Hoe groot was het leger van Midian en zijn bondgenoten? Richteren 7:12 En Midian en Amalek en al de mensen van het oosten zo talrijk lagen in het dal, als sprinkhanen. En hun kamelen waren ontelbaar, zo talrijk als de zandkorrels die zich aan de oever van de zee bevinden.
Hoeveel man vond God voldoende voor Gideon en wat wil God Zijn kinderen leren?

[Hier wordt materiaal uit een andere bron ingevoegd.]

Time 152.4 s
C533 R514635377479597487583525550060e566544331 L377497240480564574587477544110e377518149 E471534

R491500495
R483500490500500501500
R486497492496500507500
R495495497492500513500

Richteren 7:7, eerste deel 7 Toen zei de HEERE tegen Gideon: Door de driehonderd man die gelikt hebben, zal Ik u verlossen en Midian in uw hand geven. Filippenzen 4:13 Alle dingen zijn mij mogelijk door Christus, Die mij kracht geeft. Als wij de vijand willen bestrijden in eigen kracht, speelt dat de vijand alleen maar in de kaart. Maar als wij zwak zijn, dan zijn wij sterk (zie 2 Koningen 12:10; contrast: 2 Kronieken 28:21), want dan is Hij onze kracht. We vermogen alles door Hem Die ons kracht geeft.
Op wiens schouders heeft de Schepper de heerschappij over hemel en aarde gelegd? Jesaja 9:5 5 Want een Kind is ons geboren, een Zoon is ons gegeven, en de heerschappij rust op Zijn schouder. En men noemt Zijn Naam Wonderlijk, Raadsman, Sterke God, Eeuwige Vader, Vredevorst.
Hoelang zal Zijn Koninkrijk zijn? Lukas 1:33, zie Openbaring 11:15, zie Daniël 2:44, zie 2 Samuel 7:16, zie Hebreeën 1:8, zie 2 Petrus 3:12 33 en Hij zal over het huis van Jakob Koning zijn tot in eeuwigheid en aan Zijn Koninkrijk zal geen einde komen. De duur van Zijn heerschappij zal eindeloos zijn Hij zal niet door een andere heerser worden opgevolgd. De belofte dat Hij op de troon van Zijn vader David zal zitten, zal in vervulling gaan. Het is een troon die tot in alle eeuwigheid is. Zijn eindeloze regering zal uitmonden in de dag van God met zijn nieuwe hemelen en een nieuwe aarde, waar gerechtigheid woont.